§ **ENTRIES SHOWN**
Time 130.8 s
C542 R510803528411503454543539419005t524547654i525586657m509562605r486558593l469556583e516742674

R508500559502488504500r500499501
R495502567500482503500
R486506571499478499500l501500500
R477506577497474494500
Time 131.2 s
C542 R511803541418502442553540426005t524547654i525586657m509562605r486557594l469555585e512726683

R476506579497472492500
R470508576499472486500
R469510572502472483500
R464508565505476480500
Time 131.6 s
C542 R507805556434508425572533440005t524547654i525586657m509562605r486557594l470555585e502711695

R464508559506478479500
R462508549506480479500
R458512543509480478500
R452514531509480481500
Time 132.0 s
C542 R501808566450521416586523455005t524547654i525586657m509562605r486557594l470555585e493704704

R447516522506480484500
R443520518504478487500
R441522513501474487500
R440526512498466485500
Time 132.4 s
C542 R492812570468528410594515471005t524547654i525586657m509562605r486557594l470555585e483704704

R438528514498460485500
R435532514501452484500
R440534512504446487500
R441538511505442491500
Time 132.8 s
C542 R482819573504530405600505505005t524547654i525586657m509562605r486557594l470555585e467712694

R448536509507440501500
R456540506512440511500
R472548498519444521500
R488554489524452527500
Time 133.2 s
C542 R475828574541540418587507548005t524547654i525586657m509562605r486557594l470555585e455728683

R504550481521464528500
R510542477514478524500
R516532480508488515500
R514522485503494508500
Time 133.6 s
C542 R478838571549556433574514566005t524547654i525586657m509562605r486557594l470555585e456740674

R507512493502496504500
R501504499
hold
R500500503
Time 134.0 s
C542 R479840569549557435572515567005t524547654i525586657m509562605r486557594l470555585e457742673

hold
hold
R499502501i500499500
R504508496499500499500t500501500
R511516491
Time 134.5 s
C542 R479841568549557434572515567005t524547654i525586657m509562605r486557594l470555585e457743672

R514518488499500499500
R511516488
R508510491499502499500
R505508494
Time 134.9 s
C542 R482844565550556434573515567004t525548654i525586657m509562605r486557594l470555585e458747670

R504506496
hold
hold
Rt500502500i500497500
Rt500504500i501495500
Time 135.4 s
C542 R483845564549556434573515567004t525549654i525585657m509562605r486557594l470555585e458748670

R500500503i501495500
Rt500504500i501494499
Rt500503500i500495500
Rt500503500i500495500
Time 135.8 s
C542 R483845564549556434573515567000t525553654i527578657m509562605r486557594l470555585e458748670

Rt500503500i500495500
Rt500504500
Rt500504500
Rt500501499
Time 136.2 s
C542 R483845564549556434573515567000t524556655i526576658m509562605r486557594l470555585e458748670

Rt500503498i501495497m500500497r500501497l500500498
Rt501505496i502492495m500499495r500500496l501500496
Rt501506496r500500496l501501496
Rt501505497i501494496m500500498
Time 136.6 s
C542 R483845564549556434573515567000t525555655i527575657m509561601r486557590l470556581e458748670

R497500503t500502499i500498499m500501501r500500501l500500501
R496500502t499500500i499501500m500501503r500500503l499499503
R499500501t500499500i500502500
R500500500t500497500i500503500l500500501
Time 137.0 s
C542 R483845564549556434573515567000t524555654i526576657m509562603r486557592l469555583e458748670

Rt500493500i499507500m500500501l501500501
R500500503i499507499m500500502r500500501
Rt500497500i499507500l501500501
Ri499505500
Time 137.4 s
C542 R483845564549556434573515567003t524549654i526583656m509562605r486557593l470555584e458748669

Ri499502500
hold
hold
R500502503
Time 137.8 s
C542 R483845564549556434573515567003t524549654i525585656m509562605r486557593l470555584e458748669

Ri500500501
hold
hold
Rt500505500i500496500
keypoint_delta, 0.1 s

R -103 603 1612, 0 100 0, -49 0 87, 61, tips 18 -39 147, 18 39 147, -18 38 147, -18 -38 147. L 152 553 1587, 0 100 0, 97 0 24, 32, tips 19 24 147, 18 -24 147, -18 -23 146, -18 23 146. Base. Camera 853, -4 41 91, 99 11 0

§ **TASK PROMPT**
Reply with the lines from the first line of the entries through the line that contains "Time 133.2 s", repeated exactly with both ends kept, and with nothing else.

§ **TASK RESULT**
Time 130.8 s
C542 R510803528411503454543539419005t524547654i525586657m509562605r486558593l469556583e516742674

R508500559502488504500r500499501
R495502567500482503500
R486506571499478499500l501500500
R477506577497474494500
Time 131.2 s
C542 R511803541418502442553540426005t524547654i525586657m509562605r486557594l469555585e512726683

R476506579497472492500
R470508576499472486500
R469510572502472483500
R464508565505476480500
Time 131.6 s
C542 R507805556434508425572533440005t524547654i525586657m509562605r486557594l470555585e502711695

R464508559506478479500
R462508549506480479500
R458512543509480478500
R452514531509480481500
Time 132.0 s
C542 R501808566450521416586523455005t524547654i525586657m509562605r486557594l470555585e493704704

R447516522506480484500
R443520518504478487500
R441522513501474487500
R440526512498466485500
Time 132.4 s
C542 R492812570468528410594515471005t524547654i525586657m509562605r486557594l470555585e483704704

R438528514498460485500
R435532514501452484500
R440534512504446487500
R441538511505442491500
Time 132.8 s
C542 R482819573504530405600505505005t524547654i525586657m509562605r486557594l470555585e467712694

R448536509507440501500
R456540506512440511500
R472548498519444521500
R488554489524452527500
Time 133.2 s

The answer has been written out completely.